[Date Prev][Date Next] [Chronological] [Thread] [Top]

Re: Corrupt LDAP DB ...



Greetings ...

	Thanks for you words of support ...

Robert Larson wrote:
	For quite some time, we seem to be getting corrupt LDAP DB.  LDAP just
stops working and we can't restarted.  Have done slap slapindex -v -c,
but that just hangs.

I have experienced this problem before.

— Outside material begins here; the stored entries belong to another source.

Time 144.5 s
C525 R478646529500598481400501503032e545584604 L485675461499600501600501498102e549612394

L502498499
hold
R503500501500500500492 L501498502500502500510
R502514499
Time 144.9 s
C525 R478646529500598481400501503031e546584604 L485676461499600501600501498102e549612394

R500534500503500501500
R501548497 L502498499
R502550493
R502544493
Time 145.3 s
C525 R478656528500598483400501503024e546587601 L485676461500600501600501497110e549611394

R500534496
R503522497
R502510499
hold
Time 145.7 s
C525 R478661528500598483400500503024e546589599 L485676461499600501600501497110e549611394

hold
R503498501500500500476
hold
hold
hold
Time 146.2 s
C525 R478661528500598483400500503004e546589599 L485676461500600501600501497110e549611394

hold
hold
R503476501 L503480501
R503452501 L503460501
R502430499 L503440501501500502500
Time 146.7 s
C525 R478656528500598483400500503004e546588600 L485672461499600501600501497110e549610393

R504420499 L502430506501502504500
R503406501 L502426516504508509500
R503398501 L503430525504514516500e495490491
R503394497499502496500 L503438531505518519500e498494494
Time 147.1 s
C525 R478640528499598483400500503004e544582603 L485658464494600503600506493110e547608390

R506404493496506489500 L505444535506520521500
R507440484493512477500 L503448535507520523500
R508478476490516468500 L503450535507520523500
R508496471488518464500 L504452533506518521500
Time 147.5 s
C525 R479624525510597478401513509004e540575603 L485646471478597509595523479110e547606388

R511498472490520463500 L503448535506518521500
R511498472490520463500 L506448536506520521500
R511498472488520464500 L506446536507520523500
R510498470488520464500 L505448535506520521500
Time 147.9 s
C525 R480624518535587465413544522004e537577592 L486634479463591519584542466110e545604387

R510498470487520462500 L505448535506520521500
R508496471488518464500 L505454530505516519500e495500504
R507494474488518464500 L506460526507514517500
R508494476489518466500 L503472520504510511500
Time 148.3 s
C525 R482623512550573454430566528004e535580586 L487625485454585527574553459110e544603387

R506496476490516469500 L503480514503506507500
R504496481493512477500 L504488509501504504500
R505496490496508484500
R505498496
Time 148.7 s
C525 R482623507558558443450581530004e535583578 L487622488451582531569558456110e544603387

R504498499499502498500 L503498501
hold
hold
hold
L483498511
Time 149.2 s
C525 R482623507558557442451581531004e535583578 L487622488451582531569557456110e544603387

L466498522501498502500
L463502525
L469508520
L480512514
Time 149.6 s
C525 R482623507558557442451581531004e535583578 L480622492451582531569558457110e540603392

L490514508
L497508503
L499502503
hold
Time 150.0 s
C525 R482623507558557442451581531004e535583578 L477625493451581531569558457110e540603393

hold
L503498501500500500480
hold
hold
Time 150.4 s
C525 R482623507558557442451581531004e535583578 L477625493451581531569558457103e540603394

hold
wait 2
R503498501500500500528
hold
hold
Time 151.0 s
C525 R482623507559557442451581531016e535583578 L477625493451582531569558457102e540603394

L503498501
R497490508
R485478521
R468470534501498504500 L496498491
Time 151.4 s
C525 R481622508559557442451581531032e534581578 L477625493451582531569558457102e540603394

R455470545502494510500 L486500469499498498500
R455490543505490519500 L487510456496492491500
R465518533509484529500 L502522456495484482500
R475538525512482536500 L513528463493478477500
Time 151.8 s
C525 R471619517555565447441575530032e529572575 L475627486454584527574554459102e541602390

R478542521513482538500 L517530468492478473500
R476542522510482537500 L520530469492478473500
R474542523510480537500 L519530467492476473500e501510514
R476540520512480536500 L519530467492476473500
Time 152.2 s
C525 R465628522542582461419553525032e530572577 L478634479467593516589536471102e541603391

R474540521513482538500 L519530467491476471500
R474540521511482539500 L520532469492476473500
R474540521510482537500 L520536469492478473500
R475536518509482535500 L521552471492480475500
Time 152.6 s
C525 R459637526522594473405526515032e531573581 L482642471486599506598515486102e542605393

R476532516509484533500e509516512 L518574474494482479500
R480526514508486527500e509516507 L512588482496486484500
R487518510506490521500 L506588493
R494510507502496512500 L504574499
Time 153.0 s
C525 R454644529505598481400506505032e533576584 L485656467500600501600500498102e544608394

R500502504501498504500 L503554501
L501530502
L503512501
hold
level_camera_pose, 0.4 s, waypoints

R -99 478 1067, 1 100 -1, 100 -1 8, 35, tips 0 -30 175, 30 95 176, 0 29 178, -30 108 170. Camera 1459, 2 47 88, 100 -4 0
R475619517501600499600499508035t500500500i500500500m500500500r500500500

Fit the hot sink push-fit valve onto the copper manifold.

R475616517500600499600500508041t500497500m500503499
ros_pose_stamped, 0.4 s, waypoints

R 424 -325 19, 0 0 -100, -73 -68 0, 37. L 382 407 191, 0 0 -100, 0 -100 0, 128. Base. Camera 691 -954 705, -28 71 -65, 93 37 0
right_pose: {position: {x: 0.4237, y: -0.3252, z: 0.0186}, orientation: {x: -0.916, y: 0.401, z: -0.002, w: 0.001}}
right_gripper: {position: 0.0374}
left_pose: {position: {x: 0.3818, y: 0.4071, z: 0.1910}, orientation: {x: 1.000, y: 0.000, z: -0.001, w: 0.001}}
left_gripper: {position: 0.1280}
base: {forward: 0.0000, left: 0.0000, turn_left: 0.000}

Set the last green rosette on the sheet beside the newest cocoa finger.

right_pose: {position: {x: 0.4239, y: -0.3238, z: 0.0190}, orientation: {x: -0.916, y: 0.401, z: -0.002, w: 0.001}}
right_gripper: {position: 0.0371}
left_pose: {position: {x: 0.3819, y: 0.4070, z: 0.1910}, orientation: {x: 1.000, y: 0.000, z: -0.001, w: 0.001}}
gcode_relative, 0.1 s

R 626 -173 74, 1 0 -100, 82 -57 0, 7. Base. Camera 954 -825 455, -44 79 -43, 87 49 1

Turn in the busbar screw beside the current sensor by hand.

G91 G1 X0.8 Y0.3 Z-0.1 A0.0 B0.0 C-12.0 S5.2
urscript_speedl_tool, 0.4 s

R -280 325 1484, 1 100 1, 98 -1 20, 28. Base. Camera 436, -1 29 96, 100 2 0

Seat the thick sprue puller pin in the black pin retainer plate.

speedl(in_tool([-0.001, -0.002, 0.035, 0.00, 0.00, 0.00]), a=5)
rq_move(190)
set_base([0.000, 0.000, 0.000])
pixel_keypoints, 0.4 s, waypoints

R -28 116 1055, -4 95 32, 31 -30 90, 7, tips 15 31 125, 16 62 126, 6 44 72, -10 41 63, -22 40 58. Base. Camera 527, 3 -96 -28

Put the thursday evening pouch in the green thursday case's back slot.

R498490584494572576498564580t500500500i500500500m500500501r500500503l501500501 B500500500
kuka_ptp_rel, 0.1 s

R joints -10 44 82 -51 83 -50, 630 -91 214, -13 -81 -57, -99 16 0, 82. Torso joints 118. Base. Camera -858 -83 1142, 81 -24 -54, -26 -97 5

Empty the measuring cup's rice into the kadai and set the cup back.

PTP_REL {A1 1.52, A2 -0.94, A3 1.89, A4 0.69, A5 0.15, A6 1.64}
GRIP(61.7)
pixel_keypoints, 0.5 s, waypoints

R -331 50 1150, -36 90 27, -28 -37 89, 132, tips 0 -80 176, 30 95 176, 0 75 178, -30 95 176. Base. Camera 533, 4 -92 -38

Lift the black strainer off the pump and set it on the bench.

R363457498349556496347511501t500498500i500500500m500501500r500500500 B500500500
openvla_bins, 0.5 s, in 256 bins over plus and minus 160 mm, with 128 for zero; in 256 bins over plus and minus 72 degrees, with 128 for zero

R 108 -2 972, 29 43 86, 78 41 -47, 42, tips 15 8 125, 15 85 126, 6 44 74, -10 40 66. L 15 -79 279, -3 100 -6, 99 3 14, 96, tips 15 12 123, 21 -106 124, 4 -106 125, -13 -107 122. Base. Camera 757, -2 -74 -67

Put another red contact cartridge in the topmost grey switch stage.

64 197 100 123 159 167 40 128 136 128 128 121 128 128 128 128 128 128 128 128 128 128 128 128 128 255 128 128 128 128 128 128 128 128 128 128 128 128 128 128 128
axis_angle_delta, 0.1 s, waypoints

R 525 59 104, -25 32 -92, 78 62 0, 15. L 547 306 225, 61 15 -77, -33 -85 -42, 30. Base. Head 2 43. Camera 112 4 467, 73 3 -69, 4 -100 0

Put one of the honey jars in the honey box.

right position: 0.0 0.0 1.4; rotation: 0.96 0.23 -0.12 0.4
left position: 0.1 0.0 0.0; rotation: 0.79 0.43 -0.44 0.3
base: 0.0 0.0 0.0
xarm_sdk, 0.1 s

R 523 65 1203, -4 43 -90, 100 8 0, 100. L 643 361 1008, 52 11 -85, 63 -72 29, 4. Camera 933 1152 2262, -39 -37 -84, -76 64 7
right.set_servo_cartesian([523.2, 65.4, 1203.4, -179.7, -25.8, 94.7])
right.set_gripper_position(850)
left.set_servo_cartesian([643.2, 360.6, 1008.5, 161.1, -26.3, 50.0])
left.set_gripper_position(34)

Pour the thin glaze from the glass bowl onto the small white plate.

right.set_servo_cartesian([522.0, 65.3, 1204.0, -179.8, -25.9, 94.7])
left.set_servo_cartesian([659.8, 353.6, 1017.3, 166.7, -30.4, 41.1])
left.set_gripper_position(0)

It was an ldap server I had running in UML (UserModeLinux) under Gentoo. The problem was not related to openldap at all though. I believe it was with the UML server. A crash would result in corrupt database files that were inaccessible in the way that you describe.
If the server crash, like hangs or power failure, then I would say yes to corrupt LDAP DB, but this is happening for no reason.

	So, currently, we restart all the LDAP servers in readonly mode, dump
the DB and restart LDAP in normal mode.  If a server falls overs, we
rsync a readonly DB over the broke LDAP and start working again.

My hack was to create a cron job that would backup the ldap database nightly, then I wrote a small script to rm -r /var/lib/openldap-data, slapadd <backup file>, chown ldap -R /var/lib/openldap-data, /etc/init.d/slapd start... This was not a production server, so I could get away with not putting effort into it.
Well, wrote a few complex scripts for bash scripts, which check a few things and then restarts LDAP in readonly mode, then do a slapcat back, slapindex and chown ldap:ldap, chmod 600 and restart in normal mode.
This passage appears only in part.